7

I have a vector of elements named markers of the form:

markers <- LETTERS[1:5]

Each element in markers is of Boolean type with two possible conditions + and -. I would like a fast an efficient way to obtain all possible combinations, so that the two conditions are considered (a marker with cannot be paired with itself even if the condition is different).

The result would ideally be just a character vector or a list, where its elements are the marker combinations separated by /.

The elements for this example with five letters should be:

A-/B-/C-/D-/E-
A-/B+/C-/D-/E-
A-/B-/C+/D-/E-
A-/B-/C-/D+/E-
A-/B-/C-/D-/E+
A-/B+/C+/D-/E-
A-/B+/C-/D+/E-
A-/B+/C-/D-/E+
A-/B+/C+/D+/E-
A-/B+/C+/D-/E+
A-/B+/C+/D+/E+
A+/B-/C-/D-/E-
A+/B+/C-/D-/E-
A+/B-/C+/D-/E-
A+/B-/C-/D+/E-
A+/B-/C-/D-/E+
A+/B+/C+/D-/E-
A+/B+/C-/D+/E-
A+/B+/C-/D-/E+
A+/B+/C+/D+/E-
A+/B+/C+/D-/E+
A+/B+/C+/D+/E+
...

Not sure if I'm missing any combination, but you get the idea... I've been trying with expand.grid and combn but I don't seem to get it right. Any help appreciated!

Thanks!

DaniCee
  • 2,397
  • 6
  • 36
  • 59
  • it's just that I start off with a vector like `c('A','B','C'...)` but each element can adopt 2 possible forms `-` or `+`, as in 'A+', 'A-', 'B+', 'B-', etc. And I would like that reflected in the resulting combination vector (but `A-` cannot combine with `A+` for example) – DaniCee Sep 24 '20 at 06:31

2 Answers2

6
markers <- LETTERS[1:5]

test <- expand.grid(lapply(seq(markers), function(x) c("+","-")),stringsAsFactors=FALSE)

> test
   Var1 Var2 Var3 Var4 Var5
1     +    +    +    +    +
2     -    +    +    +    +
3     +    -    +    +    +
4     -    -    +    +    +
 ....


apply(test,1,function(x){paste0(markers,x,collapse = "/")}) 

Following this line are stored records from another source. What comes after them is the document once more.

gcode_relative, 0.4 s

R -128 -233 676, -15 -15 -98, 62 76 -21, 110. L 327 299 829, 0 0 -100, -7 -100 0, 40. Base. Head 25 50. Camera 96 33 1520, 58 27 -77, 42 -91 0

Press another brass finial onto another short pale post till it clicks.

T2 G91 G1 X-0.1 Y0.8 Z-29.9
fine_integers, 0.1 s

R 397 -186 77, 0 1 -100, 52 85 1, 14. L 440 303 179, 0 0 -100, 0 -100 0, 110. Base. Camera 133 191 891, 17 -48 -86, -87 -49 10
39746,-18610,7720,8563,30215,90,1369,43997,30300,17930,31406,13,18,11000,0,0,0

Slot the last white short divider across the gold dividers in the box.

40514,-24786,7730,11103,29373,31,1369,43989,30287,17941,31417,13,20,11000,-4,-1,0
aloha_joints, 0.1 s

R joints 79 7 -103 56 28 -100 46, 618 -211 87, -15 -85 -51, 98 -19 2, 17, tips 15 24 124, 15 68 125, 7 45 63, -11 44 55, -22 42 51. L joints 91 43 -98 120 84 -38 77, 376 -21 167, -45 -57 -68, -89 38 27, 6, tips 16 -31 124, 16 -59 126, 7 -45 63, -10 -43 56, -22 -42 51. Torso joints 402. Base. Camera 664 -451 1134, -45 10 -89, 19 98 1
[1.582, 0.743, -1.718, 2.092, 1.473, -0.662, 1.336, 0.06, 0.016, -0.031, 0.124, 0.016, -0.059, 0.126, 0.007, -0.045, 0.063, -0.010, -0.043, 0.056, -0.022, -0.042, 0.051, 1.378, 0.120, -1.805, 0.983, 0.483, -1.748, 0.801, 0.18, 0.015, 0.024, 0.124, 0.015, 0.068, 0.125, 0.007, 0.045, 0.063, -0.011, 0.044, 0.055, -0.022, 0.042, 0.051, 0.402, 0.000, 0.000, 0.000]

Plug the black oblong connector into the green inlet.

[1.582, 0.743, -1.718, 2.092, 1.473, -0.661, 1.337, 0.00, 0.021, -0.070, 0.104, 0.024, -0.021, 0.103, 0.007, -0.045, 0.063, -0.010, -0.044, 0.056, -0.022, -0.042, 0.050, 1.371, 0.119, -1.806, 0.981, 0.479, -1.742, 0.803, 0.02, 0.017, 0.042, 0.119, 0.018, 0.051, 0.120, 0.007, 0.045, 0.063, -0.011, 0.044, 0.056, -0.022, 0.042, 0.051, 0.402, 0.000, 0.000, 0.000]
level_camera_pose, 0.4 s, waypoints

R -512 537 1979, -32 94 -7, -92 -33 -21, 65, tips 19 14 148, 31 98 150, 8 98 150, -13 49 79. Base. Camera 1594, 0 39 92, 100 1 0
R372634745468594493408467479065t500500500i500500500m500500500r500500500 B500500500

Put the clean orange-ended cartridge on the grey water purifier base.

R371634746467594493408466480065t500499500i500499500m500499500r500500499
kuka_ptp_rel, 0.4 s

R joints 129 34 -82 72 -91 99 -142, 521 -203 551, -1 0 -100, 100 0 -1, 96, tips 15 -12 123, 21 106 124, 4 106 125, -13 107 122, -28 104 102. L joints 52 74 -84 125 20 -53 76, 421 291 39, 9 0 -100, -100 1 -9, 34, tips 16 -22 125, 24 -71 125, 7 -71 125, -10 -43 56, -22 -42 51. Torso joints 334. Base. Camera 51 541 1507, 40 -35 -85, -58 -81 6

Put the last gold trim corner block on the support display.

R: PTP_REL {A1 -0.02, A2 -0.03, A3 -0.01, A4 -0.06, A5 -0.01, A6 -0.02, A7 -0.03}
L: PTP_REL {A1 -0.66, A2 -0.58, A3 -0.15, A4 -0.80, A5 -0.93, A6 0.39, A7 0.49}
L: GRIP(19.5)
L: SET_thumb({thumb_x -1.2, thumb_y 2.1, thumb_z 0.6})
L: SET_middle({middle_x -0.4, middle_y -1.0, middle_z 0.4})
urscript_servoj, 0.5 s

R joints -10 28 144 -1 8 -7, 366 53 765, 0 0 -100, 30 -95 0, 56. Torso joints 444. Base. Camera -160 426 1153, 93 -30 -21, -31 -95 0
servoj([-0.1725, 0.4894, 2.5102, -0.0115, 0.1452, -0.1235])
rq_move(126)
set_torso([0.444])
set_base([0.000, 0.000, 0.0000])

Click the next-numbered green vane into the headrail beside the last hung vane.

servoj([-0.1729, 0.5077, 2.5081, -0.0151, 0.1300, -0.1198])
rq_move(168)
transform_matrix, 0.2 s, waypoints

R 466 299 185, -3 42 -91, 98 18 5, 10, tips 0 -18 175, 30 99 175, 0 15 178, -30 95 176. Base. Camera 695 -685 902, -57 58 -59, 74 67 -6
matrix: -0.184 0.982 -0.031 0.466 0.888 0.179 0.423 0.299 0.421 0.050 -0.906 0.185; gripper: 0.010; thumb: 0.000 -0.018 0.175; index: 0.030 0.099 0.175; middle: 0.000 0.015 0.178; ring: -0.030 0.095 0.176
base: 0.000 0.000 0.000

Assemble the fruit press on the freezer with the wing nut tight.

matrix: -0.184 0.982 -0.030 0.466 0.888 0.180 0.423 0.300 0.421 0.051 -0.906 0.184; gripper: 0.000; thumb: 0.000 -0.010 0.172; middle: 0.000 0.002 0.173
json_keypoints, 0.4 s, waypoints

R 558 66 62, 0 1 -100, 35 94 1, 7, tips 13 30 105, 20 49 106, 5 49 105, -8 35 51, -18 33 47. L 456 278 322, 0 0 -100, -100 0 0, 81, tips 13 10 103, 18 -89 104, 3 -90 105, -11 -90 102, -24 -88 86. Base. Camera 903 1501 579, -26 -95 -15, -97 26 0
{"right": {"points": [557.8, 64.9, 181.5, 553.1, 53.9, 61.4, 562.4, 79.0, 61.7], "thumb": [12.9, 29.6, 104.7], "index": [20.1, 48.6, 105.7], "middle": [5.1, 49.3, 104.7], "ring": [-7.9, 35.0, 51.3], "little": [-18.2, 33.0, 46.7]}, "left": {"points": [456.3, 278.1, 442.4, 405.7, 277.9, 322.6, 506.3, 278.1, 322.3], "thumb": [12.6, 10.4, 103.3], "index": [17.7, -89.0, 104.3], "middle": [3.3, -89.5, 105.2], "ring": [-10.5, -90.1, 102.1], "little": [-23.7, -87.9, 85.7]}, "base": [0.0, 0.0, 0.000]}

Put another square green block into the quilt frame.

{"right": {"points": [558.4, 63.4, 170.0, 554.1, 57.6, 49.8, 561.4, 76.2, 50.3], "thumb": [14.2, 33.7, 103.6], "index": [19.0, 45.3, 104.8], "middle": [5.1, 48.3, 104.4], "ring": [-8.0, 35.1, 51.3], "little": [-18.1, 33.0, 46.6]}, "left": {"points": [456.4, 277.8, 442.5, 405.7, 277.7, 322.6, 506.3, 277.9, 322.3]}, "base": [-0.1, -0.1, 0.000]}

 [1] "A+/B+/C+/D+/E+" "A-/B+/C+/D+/E+" "A+/B-/C+/D+/E+" "A-/B-/C+/D+/E+" "A+/B+/C-/D+/E+" "A-/B+/C-/D+/E+" "A+/B-/C-/D+/E+"
 [8] "A-/B-/C-/D+/E+" "A+/B+/C+/D-/E+" "A-/B+/C+/D-/E+" "A+/B-/C+/D-/E+" "A-/B-/C+/D-/E+" "A+/B+/C-/D-/E+" "A-/B+/C-/D-/E+"
[15] "A+/B-/C-/D-/E+" "A-/B-/C-/D-/E+" "A+/B+/C+/D+/E-" "A-/B+/C+/D+/E-" "A+/B-/C+/D+/E-" "A-/B-/C+/D+/E-" "A+/B+/C-/D+/E-"
[22] "A-/B+/C-/D+/E-" "A+/B-/C-/D+/E-" "A-/B-/C-/D+/E-" "A+/B+/C+/D-/E-" "A-/B+/C+/D-/E-" "A+/B-/C+/D-/E-" "A-/B-/C+/D-/E-"
[29] "A+/B+/C-/D-/E-" "A-/B+/C-/D-/E-" "A+/B-/C-/D-/E-" "A-/B-/C-/D-/E-"
denis
  • 5,580
  • 1
  • 13
  • 40
  • 1
    You may want to use: `stringsAsFactors=FALSE` in expand.grid (On R4.0.2 it is still set to TRUE). Then you can drop the mutate_all – zeehio Sep 24 '20 at 06:53
  • nice elegant solution! yeah, I was going to mention the stringsAsFactors argument too, mutate line not needed – DaniCee Sep 24 '20 at 07:07
  • thanks ! Did not know the stringsAsfactors arguement, helps a lot. edited – denis Sep 24 '20 at 07:19
2

To add to the excellent base R answer by @denis, here is a one-liner using RcppAlgos*. It should be a bit more efficient than the proposed solution:

n <- 5

RcppAlgos::permuteGeneral(c("+", "-"), n, repetition = TRUE, FUN = function(x) {
    paste0(LETTERS[1:n], x, collapse = "/")
})

[[1]]
[1] "A+/B+/C+/D+/E+"

[[2]]
[1] "A+/B+/C+/D+/E-"

[[3]]
[1] "A+/B+/C+/D-/E+"

.
.
.

[[30]]
[1] "A-/B-/C-/D+/E-"

[[31]]
[1] "A-/B-/C-/D-/E+"

[[32]]
[1] "A-/B-/C-/D-/E-"

It should be noted that the majority of computation is in dealing with manipulating character vectors. Thus, it will be difficult to achieve any sort of huge efficiency gain no matter what tool you use.

* I am the author

Joseph Wood
  • 7,077
  • 2
  • 30
  • 65